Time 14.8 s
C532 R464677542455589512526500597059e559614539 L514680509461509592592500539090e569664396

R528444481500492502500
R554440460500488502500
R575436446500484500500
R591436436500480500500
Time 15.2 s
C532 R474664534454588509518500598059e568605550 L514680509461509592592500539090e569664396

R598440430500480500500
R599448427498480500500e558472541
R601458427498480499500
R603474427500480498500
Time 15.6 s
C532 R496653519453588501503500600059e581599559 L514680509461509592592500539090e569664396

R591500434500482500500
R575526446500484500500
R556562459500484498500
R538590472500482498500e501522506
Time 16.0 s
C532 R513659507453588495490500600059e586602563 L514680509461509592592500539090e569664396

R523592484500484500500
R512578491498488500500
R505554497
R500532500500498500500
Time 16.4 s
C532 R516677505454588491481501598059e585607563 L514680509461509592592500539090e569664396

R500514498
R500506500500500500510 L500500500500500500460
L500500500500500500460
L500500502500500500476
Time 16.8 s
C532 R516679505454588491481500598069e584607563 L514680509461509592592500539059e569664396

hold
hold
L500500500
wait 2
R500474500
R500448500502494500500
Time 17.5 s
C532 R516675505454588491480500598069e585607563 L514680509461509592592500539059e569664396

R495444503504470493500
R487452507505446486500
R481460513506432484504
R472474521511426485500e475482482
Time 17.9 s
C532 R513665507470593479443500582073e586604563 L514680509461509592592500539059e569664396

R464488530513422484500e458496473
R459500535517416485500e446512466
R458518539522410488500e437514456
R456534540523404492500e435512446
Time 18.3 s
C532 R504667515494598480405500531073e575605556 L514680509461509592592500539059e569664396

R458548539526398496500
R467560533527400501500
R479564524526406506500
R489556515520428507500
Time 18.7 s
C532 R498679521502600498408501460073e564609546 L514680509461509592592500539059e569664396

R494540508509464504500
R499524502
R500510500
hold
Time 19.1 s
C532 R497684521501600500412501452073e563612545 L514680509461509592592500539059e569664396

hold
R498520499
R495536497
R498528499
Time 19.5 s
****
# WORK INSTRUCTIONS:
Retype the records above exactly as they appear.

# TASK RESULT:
Time 14.8 s
C532 R464677542455589512526500597059e559614539 L514680509461509592592500539090e569664396

R528444481500492502500
R554440460500488502500
R575436446500484500500
R591436436500480500500
Time 15.2 s
C532 R474664534454588509518500598059e568605550 L514680509461509592592500539090e569664396

R598440430500480500500
R599448427498480500500e558472541
R601458427498480499500
R603474427500480498500
Time 15.6 s
C532 R496653519453588501503500600059e581599559 L514680509461509592592500539090e569664396

R591500434500482500500
R575526446500484500500
R556562459500484498500
R538590472500482498500e501522506
Time 16.0 s
C532 R513659507453588495490500600059e586602563 L514680509461509592592500539090e569664396

R523592484500484500500
R512578491498488500500
R505554497
R500532500500498500500
Time 16.4 s
C532 R516677505454588491481501598059e585607563 L514680509461509592592500539090e569664396

R500514498
R500506500500500500510 L500500500500500500460
L500500500500500500460
L500500502500500500476
Time 16.8 s
C532 R516679505454588491481500598069e584607563 L514680509461509592592500539059e569664396

hold
hold
L500500500
wait 2
R500474500
R500448500502494500500
Time 17.5 s
C532 R516675505454588491480500598069e585607563 L514680509461509592592500539059e569664396

R495444503504470493500
R487452507505446486500
R481460513506432484504
R472474521511426485500e475482482
Time 17.9 s
C532 R513665507470593479443500582073e586604563 L514680509461509592592500539059e569664396

R464488530513422484500e458496473
R459500535517416485500e446512466
R458518539522410488500e437514456
R456534540523404492500e435512446
Time 18.3 s
C532 R504667515494598480405500531073e575605556 L514680509461509592592500539059e569664396

R458548539526398496500
R467560533527400501500
R479564524526406506500
R489556515520428507500
Time 18.7 s
C532 R498679521502600498408501460073e564609546 L514680509461509592592500539059e569664396

R494540508509464504500
R499524502
R500510500
hold
Time 19.1 s
C532 R497684521501600500412501452073e563612545 L514680509461509592592500539059e569664396

hold
R498520499
R495536497
R498528499
Time 19.5 s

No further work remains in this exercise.